Chloroquine, previously one of the commonest anti-malaria drugs, is proving ineffective because malaria parasites are becoming resistant to it.


But according to Moshe Hoshen of the Braun Hebrew University-Hadassah in Israel, it could be combined with two drugs the World Health Organization (WHO) already recommends be used together to treat malaria.


Amodiaquine is similar to chloroquine and is used as a substitute for the older drug, while artesunate is the mostly widely used drug based on the plant extract artemisinin.


Artemisinin-based therapies are the newest generation of anti-malaria drugs, but there have been reports that malaria parasites are growing resistant to them (see ‘Resistance is emerging’ to antimalarial drug of choice).


Hoshen told SciDev.Net that in addition to the short supply of the plant from which artemisinin is extracted, its loss as an effective drug because of parasite resistance would mean that “many lives will be lost”.

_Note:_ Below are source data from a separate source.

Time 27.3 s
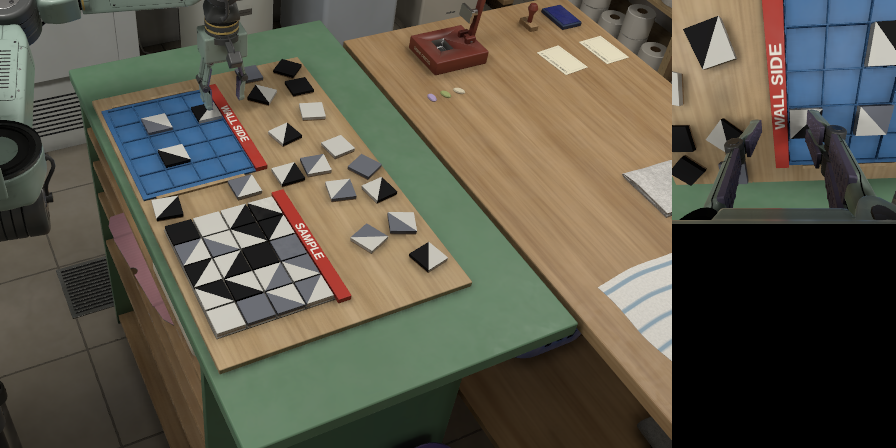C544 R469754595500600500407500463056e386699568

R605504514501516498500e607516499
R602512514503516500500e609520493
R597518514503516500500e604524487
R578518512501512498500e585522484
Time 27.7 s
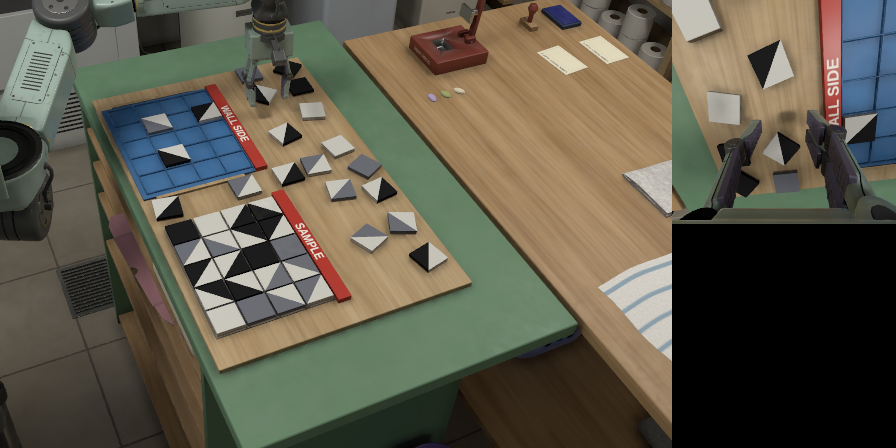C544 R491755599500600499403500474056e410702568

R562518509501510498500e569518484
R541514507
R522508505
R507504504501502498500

To limit the chance of resistance emerging, the WHO recommends combining artesunate with other drugs, mainly amodiaquine (see WHO warns against misuse of key malaria drug).


While the drugs work better in combination than singly, Hoshen says they still fail to treat malaria in about nine per cent of cases, especially in young children.


His research looked at factors such as the length of time a drug stays in the body, and where and how long it is active for.


He predicts that combining the three drugs would be much more effective than just using the amodiaquine-artesunate combination. He says that adding chloroquine, which costs just a few US cents per dose and has few side effects, could create “a radical cure”.


Hoshen says the WHO should do clinical trials to test the effectiveness of the three drugs in combination.